We all take a car to Light Industry, an arts organization in Brooklyn that is raising money for Palestine Legal by hosting a rare screening of the late Peter Wollen’s only feature film, Friendship’s Death. Audrey gives a moving speech and then we see it, an eerily timely sci-fi from 1987. When the lights come back on, it is still raining out, and we are all hungry again.
The same group of us that came here together pile into another car and ride back to the East Village, then pile into the York, my new favorite bar on Avenue B, where we meet more people who were at the screening.

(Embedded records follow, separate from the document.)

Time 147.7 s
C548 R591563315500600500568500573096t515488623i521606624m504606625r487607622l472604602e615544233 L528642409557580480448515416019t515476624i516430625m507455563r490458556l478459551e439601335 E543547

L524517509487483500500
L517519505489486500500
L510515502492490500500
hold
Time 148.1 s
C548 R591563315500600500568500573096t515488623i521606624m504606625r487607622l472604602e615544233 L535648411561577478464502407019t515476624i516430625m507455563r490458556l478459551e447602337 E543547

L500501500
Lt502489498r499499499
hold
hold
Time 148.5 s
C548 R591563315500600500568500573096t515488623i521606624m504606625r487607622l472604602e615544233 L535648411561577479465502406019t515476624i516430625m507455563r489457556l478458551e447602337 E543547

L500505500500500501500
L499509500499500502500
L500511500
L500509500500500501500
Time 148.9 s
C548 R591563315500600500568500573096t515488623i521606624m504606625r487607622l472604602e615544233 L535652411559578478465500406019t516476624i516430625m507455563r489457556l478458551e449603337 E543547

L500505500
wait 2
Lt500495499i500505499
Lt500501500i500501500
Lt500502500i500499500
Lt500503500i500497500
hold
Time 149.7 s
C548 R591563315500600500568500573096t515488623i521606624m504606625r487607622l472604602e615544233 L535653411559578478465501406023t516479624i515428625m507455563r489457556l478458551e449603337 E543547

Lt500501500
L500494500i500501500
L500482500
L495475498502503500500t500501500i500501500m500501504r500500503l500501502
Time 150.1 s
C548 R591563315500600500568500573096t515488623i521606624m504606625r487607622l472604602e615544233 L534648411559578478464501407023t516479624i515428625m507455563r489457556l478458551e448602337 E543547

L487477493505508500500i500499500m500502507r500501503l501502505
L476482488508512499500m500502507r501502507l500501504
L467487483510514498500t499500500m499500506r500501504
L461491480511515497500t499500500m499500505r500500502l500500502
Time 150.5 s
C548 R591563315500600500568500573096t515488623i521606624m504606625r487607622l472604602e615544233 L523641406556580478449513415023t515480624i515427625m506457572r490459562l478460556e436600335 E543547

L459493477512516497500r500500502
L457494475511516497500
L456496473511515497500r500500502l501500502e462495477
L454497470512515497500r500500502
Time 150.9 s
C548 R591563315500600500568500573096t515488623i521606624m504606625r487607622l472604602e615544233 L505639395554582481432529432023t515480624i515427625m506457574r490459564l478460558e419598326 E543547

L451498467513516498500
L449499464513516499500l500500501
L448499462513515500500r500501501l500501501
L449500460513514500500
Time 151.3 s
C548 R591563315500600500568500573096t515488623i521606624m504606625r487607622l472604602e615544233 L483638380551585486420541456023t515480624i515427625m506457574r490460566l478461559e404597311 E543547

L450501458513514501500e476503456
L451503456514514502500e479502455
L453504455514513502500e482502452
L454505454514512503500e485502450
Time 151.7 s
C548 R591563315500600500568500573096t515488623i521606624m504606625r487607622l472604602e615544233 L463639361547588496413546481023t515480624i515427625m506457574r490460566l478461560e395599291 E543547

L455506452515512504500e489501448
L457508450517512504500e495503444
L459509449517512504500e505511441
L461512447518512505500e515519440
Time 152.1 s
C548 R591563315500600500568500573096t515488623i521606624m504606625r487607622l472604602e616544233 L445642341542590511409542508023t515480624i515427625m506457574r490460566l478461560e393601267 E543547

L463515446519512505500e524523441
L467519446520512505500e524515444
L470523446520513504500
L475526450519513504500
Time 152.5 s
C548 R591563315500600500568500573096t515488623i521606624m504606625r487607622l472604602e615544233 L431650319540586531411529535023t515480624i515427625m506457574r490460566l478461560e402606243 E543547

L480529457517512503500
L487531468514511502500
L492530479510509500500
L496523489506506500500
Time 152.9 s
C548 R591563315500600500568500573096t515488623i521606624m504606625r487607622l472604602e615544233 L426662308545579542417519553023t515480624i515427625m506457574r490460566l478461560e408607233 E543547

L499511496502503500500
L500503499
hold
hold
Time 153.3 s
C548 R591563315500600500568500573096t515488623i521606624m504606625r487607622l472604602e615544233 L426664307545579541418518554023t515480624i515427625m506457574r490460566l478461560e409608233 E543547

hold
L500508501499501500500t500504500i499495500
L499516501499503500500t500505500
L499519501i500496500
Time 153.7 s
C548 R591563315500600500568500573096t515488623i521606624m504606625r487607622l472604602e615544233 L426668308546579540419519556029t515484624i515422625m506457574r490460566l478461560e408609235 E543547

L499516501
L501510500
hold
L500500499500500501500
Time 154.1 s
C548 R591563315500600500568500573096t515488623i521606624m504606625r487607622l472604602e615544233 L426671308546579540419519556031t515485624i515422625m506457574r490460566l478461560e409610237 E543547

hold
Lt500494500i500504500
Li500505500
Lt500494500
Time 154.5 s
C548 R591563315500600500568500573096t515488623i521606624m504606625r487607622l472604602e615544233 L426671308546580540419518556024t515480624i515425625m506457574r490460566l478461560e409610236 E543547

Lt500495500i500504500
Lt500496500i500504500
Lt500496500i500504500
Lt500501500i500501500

Without thinking about my chicken lunch, I order the York chicken sandwich, simply because I have had it here and it is great. This one is fried chicken, lettuce, pickles, and ketchup. I’m historically kind of against chicken at restaurants, but everyone has the capacity to change, I guess. The whole table orders a burger and a drink each, and for some reason none of us take advantage of the happy hour special, which is any sandwich plus fries and a beer for $12. My drink is a dirty gin martini and it is only 5:30 p.m. Listing the rest of the drinks I have tonight is a little embarrassing, so I won’t, but I keep using the excuse that it is before 10 p.m. to order more. I end the night with a hot spiked cider that is ladled from a small cauldron and garnished with an orange slice.
There are holiday parties every day this week, and I plan to attend as many as I can. It’s good for me to stay busy, even if it means subjecting others to my mood, potentially compounding it. Looking back over what I have written, I should say that when I’m this pensive, I don’t eat as much and I drink more, so these days have been atypical in that regard, or at least I hope so.